Why get personal loan?
A personal loan is typically an unsecured loan, which means that the lender does not require collateral—a home or a car, for example—to borrow money. However, with unsecured loans, the lender is taking a greater risk and will most likely charge a higher interest rate compared to a secured loan. Just how high your rate will be can depend on a number of factors, including your credit score and debt-to-income ratio.
Some banks offer secured personal loans, and the collateral can be your bank account, car, or other property. A secured personal loan may be easier to qualify for and carry a somewhat lower interest rate than an unsecured one. As with any other secured loan, you may lose your collateral if you are unable to keep up with the payments.
Even with an unsecured personal loan, failing to make timely payments can be harmful to your credit score and severely limit your ability to obtain credit in the future. FICO, the company behind the most widely used credit score, says that your payment history is the single most important factor in its formula, accounting for 35% of your credit score.
Before you opt for a personal loan, you'll want to consider whether there may be less expensive options for you to borrow money. Some reasons for choosing a personal loan are:
You might also consider a personal loan if you need to borrow for a fairly short and well-defined period of time. Personal loans typically run from 12 to 60 months.

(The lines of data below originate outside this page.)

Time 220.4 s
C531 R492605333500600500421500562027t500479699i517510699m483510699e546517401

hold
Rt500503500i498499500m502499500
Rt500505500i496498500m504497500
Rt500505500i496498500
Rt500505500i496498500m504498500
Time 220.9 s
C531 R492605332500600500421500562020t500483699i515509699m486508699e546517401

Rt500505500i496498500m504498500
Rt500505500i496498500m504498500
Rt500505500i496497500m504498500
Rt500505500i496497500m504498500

So, for example, if you have a lump sum of money due to you in two years but not enough cash flow in the meantime, a two-year personal loan could be a way to bridge that gap.
Here are five more examples of when a personal loan might make sense.

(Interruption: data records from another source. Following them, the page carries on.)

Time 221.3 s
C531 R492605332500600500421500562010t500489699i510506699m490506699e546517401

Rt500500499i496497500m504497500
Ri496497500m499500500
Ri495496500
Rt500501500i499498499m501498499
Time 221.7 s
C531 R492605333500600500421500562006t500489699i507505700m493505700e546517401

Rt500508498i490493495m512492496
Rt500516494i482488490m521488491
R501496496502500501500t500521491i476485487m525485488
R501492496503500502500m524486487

If you owe a substantial balance on one or more high-interest-rate credit cards, taking out a personal loan to pay them off could save you money. For example, the average interest rate on a credit card is 23.24%, while the average rate on a personal loan is 10.71%. That difference should allow you to pay the balance down faster and pay less interest in total. Plus, it's easier to pay off a single debt obligation rather than multiple ones.
However, a personal loan is not your only option. Instead, you might be able to transfer your balances to a new credit card with a lower interest rate, if you qualify. Some balance transfer offers even waive the interest for a promotional period of six months or more.

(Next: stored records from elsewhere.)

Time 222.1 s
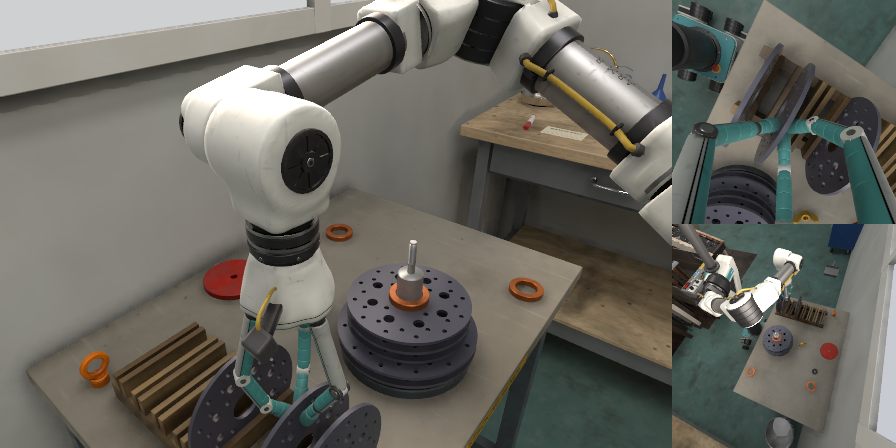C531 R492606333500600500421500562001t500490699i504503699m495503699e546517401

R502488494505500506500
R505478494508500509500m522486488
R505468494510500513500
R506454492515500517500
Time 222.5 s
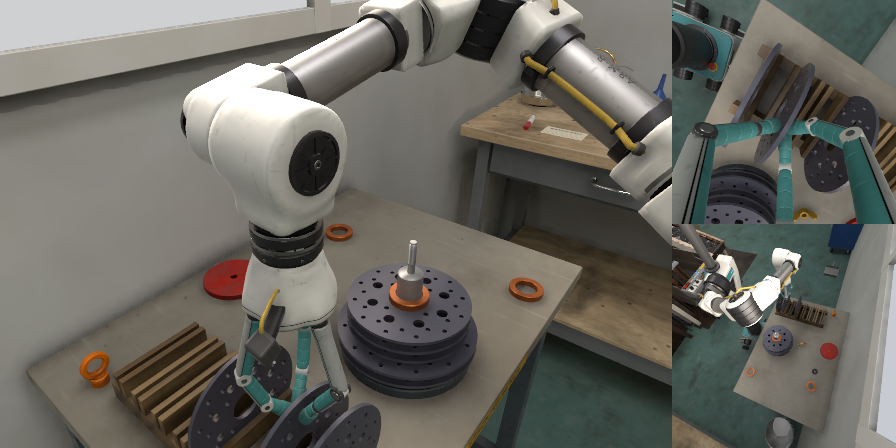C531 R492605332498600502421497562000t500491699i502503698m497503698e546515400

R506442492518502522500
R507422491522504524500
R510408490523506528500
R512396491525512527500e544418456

Though a personal loan is more expensive than other types of loans, it isn't necessarily the most expensive. If you have a payday loan, for example, it's likely to carry a much higher interest rate than a personal loan from a bank. Similarly, if you have an older personal loan with a higher interest rate than you would qualify for today, replacing it with a new loan could save you some money.
Before you replace a personal loan, however, be sure to find out whether there's a prepayment penalty on the old loan or application or origination fees on the new one, which can sometimes be substantial.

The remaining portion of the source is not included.